House debates

Thursday, 5 June 2008

Families, Housing, Community Services and Indigenous Affairs and Other Legislation Amendment (2008 Budget and Other Measures) Bill 2008

Consideration in Detail

10:39 am

Photo of Mrs Bronwyn BishopMrs Bronwyn Bishop (Mackellar, Liberal Party, Shadow Minister for Veterans' Affairs) Share this | Hansard source

by leave—At the request of the member for Warringah, I move:

(1)
Schedule 3, page 20 (line 2) to page 23 (line 24) - Opposition to oppose.
(2)
Schedule 5, page 32 (lines 2-13) - Opposition to oppose.

I point out to the House that these amendments relate to the sections of the bill relating to the seniors health card and to the eligibility for partner service pension. The use of the TFN—tax file number—is a backdoor method of monitoring payments and income for seniors received and is done to ensure that they are within the income test. The financial impact on individual seniors, if they lose it, is not measured in the bill and does not take into account the fact that, because seniors are eligible for the seniors health card, they are entitled to other Commonwealth and state benefits ranging from cheaper medicines to cheaper services. If they lose that card, they can lose other benefits. And if the changes to the adjusted taxable income definition later apply to the card then this will have a significant impact on many self-funded retirees who will no longer be eligible for that card and the added benefits. The possible cancellation of the card should cardholders not provide their TFN within 28 days is not a reasonable time frame and the government needs to clarify what it means. Indeed, this amendment would simply have the effect of deleting from the bill those sections which would in fact penalise seniors who are currently holders of that card.

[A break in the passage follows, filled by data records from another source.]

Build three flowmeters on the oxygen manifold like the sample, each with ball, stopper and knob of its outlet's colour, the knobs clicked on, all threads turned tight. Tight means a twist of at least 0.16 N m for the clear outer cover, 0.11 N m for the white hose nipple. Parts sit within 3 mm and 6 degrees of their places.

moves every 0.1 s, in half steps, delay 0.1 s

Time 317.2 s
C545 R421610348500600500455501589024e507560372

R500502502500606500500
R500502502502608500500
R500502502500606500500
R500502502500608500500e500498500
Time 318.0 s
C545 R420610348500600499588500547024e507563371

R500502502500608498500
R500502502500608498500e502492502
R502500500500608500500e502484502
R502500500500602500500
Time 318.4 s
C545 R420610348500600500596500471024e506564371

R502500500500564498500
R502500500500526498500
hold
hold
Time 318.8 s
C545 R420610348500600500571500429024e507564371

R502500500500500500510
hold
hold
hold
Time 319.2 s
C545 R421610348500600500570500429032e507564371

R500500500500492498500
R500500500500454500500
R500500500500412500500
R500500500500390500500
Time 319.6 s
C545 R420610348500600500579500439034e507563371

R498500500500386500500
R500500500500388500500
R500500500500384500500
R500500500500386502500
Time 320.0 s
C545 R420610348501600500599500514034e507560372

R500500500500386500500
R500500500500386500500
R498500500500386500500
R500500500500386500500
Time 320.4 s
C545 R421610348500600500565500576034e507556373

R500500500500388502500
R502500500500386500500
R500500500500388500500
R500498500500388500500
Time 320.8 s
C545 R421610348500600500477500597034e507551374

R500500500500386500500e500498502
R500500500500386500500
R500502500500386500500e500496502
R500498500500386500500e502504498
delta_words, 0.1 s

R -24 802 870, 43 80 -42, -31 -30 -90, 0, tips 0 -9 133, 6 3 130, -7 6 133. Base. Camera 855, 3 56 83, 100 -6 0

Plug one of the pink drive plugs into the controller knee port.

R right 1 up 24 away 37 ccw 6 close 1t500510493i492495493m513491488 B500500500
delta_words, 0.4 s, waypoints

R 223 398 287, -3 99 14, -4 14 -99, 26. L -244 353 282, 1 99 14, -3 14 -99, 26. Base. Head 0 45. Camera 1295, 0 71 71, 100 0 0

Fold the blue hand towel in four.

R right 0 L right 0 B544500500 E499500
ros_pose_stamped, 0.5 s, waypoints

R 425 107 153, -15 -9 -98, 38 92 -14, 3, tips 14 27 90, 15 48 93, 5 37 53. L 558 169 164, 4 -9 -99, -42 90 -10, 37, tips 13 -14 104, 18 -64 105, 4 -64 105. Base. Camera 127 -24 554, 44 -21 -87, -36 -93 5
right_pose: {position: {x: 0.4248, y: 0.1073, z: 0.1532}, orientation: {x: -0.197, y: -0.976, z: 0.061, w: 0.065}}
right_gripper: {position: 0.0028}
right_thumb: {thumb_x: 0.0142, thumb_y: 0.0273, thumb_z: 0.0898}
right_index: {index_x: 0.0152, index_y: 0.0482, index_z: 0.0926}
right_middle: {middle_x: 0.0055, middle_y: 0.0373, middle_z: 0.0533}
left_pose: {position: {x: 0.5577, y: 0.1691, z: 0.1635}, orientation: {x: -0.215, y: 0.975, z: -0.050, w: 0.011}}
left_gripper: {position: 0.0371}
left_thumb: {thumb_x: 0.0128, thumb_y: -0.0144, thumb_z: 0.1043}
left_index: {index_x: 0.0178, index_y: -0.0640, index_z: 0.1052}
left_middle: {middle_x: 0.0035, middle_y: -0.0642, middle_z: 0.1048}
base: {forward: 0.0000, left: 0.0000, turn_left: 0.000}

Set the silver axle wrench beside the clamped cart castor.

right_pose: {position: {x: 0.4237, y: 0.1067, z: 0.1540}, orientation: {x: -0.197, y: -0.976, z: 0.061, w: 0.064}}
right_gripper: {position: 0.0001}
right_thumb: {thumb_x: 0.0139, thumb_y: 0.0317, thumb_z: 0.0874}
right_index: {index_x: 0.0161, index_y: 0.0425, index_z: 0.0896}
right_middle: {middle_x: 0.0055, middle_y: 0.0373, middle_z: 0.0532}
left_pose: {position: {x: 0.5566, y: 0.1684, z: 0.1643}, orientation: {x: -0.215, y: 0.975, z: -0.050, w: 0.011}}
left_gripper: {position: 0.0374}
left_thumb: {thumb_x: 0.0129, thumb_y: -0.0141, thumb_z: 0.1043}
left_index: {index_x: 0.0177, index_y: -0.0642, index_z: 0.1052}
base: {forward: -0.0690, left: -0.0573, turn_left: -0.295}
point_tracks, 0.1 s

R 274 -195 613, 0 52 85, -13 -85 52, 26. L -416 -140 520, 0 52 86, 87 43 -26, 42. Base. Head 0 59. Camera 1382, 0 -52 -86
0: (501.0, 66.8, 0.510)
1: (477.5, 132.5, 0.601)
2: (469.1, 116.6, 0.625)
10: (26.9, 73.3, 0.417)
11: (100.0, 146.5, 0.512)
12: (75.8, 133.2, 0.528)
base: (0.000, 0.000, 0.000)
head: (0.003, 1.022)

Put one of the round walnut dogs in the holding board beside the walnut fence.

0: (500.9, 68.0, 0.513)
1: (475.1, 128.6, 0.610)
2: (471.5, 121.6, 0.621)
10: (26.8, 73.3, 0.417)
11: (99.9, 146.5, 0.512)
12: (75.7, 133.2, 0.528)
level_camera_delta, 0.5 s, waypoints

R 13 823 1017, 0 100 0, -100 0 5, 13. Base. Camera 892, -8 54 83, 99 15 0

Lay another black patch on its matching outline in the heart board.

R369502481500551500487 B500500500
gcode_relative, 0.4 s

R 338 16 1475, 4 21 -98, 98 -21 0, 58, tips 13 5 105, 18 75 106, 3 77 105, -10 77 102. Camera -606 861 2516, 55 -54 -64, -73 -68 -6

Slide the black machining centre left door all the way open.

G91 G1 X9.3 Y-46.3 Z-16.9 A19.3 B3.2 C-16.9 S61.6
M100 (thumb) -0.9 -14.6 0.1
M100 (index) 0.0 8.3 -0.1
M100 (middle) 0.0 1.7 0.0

The second amendment relates to schedule 5, page 32 of the bill, lines 2 to 13. Again, opposition to this, as expressed in the amendment, will have the effect of deleting the provisions from the bill that raise the age limit for a male spouse of a veteran to 60 and from 50 to 58½ for a female spouse. As I said in the second reading debate, this is totally unreasonable and the wording that is used by the government—that this will bring it in line with social security—is an attack on veterans. The opposition stands very firm on the principle that veterans entitlements must never ever be considered to be welfare payments, and any idea in the language of this bill that we are bringing things ‘in line’ with welfare payments is an insult to veterans. From our point of view, the nation has a contract with our veterans: because they serve the nation in uniform, we say, in that contractual sense, we will always look after them through the Department of Veterans’ Affairs and we will not take away entitlements, which we are doing in other parts of the budget. There is an underlying subtle attack on veterans that underlines the whole of this budget process. These two amendments will delete from the bill, if we are successful, the provisions that will raise the age limit for spouses of veterans to receive the service pension. As I said in the second reading debate, in one hit the time they will have to wait for an entitlement goes up by 8.5 years—nearly a decade. If this bill is passed, they will have been entitled earlier. Of course the seniors health card is valued enormously by seniors in our society.

As I have said all along, this government talks continually—every sentence it utters—about working families. Well veterans and other seniors who are retired fall outside its definition. This is a government that only works for one section of the community and leaves seniors and veterans out in the cold.